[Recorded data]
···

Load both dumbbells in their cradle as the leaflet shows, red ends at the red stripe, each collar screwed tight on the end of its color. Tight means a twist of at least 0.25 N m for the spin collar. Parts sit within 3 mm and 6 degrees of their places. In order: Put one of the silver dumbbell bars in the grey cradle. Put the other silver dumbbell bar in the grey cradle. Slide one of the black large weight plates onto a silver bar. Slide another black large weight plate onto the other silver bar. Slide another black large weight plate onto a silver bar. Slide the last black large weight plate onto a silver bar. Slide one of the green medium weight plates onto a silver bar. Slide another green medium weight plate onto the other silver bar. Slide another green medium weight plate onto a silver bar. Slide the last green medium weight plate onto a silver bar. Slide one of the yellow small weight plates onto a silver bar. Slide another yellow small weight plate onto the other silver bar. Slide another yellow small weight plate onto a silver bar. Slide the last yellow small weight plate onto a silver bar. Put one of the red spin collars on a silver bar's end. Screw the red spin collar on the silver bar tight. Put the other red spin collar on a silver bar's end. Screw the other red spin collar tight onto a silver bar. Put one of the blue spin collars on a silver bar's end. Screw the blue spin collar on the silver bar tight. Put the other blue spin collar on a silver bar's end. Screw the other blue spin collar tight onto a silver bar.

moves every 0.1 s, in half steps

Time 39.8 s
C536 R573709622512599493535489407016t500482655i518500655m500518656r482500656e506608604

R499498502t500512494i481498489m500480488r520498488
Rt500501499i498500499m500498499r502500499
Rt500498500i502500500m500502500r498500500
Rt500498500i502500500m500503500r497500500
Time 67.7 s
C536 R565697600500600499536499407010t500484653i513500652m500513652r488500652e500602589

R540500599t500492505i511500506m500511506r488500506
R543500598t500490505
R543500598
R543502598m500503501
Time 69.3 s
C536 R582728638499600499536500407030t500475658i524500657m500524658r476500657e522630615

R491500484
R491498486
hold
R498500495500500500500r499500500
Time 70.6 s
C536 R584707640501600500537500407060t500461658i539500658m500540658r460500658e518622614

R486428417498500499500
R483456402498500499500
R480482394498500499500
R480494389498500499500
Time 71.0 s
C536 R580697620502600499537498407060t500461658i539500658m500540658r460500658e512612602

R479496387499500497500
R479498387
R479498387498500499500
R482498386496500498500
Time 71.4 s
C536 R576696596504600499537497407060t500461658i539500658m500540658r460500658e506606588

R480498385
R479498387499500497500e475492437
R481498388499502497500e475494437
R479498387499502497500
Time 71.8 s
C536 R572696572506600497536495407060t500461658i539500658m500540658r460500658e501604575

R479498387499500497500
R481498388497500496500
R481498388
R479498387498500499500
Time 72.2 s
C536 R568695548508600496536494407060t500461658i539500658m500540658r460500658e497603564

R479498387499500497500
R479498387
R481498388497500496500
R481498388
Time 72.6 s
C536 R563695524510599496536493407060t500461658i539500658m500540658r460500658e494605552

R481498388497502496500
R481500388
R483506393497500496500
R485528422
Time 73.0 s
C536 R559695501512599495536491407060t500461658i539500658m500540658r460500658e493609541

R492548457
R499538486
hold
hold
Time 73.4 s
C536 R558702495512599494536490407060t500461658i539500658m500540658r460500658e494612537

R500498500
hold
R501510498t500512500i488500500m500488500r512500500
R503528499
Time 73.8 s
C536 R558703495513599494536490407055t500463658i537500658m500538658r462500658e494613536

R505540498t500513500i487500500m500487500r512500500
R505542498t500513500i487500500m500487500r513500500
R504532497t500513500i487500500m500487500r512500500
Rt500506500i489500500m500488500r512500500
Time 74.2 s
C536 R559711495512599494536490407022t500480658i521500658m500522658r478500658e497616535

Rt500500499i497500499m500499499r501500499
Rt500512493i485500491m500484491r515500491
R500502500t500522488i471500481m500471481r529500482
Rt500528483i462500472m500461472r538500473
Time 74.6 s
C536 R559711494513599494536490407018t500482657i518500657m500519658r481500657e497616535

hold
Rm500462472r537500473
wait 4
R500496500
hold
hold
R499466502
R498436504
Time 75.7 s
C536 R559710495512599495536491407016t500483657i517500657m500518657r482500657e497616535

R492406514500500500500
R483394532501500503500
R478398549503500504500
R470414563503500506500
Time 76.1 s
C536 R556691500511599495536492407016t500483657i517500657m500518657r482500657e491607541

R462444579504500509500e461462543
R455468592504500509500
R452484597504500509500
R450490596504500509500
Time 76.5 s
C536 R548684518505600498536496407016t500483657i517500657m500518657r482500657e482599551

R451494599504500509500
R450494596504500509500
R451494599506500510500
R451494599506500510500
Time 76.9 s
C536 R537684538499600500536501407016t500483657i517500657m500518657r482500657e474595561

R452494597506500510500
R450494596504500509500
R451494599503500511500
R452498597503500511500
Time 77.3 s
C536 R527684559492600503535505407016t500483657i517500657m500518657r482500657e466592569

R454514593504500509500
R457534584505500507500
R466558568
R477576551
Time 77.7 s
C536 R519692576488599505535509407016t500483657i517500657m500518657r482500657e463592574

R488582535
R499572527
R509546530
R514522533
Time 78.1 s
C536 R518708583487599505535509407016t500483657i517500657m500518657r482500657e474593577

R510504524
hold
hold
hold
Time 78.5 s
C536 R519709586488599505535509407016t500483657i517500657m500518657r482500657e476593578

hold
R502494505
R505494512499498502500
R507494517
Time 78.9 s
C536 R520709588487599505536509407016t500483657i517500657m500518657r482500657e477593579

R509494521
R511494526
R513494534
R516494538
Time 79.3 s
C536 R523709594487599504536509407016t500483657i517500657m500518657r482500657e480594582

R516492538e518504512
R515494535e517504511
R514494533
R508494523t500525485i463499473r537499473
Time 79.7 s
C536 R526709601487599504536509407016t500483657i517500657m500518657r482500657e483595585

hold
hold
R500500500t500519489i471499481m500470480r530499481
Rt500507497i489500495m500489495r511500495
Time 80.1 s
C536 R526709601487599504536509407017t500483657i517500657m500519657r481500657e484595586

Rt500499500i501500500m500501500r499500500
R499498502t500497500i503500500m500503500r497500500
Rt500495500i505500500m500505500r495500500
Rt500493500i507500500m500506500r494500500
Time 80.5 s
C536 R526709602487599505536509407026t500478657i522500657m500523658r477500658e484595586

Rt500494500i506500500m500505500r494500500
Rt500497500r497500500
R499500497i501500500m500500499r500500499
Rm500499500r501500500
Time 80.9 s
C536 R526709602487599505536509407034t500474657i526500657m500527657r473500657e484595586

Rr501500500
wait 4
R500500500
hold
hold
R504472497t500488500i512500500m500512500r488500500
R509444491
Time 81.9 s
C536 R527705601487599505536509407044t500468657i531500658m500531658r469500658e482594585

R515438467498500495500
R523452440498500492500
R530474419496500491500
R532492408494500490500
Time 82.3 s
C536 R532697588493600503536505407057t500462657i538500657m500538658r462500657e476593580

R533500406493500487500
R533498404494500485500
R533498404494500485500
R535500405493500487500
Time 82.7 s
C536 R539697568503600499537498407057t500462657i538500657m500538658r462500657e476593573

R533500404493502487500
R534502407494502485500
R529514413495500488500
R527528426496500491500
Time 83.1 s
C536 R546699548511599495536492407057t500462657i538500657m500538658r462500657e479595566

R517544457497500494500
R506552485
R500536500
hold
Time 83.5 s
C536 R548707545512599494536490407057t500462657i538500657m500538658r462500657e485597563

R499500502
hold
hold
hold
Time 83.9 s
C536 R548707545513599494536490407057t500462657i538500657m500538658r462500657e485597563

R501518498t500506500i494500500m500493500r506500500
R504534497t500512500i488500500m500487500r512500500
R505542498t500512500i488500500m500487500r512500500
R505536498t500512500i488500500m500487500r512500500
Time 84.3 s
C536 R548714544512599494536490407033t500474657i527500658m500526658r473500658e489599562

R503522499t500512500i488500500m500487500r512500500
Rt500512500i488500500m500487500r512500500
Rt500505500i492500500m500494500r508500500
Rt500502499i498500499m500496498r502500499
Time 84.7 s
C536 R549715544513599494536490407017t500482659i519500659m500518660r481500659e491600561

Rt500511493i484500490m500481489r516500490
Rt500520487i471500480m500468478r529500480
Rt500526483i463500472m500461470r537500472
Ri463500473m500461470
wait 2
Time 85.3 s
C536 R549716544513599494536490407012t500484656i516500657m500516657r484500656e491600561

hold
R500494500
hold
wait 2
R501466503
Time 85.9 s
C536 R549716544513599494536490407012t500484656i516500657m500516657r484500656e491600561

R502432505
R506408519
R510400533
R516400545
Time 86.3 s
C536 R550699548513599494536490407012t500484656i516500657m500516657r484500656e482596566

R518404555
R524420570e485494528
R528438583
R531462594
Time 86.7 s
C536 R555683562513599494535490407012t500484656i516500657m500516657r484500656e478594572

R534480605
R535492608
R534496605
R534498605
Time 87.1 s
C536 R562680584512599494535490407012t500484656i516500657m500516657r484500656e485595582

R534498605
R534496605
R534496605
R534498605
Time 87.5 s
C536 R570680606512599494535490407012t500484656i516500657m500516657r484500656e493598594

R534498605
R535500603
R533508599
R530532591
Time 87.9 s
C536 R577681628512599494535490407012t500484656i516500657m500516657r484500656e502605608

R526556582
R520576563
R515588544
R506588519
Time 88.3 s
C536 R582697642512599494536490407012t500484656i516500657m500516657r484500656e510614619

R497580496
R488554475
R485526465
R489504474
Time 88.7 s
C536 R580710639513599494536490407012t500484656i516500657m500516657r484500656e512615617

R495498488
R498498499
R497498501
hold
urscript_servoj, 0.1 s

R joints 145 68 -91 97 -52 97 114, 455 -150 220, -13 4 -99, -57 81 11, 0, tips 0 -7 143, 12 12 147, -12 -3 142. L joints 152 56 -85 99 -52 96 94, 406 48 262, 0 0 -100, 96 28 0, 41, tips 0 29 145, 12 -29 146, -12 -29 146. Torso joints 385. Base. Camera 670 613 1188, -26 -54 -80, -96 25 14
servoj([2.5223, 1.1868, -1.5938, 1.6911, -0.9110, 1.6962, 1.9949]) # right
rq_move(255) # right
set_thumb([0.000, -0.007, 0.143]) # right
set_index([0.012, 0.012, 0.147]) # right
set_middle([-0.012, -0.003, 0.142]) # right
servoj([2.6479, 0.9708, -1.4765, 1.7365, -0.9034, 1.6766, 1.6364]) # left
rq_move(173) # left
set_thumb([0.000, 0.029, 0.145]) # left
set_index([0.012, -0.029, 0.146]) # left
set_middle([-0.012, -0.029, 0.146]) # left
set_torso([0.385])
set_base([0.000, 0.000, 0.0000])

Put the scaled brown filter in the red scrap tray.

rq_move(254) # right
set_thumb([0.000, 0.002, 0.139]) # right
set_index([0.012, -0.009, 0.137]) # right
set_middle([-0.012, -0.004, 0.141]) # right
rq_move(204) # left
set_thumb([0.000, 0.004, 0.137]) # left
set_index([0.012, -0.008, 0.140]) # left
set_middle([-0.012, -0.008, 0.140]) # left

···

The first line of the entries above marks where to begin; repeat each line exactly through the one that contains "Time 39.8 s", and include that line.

Load both dumbbells in their cradle as the leaflet shows, red ends at the red stripe, each collar screwed tight on the end of its color. Tight means a twist of at least 0.25 N m for the spin collar. Parts sit within 3 mm and 6 degrees of their places. In order: Put one of the silver dumbbell bars in the grey cradle. Put the other silver dumbbell bar in the grey cradle. Slide one of the black large weight plates onto a silver bar. Slide another black large weight plate onto the other silver bar. Slide another black large weight plate onto a silver bar. Slide the last black large weight plate onto a silver bar. Slide one of the green medium weight plates onto a silver bar. Slide another green medium weight plate onto the other silver bar. Slide another green medium weight plate onto a silver bar. Slide the last green medium weight plate onto a silver bar. Slide one of the yellow small weight plates onto a silver bar. Slide another yellow small weight plate onto the other silver bar. Slide another yellow small weight plate onto a silver bar. Slide the last yellow small weight plate onto a silver bar. Put one of the red spin collars on a silver bar's end. Screw the red spin collar on the silver bar tight. Put the other red spin collar on a silver bar's end. Screw the other red spin collar tight onto a silver bar. Put one of the blue spin collars on a silver bar's end. Screw the blue spin collar on the silver bar tight. Put the other blue spin collar on a silver bar's end. Screw the other blue spin collar tight onto a silver bar.

moves every 0.1 s, in half steps

Time 39.8 s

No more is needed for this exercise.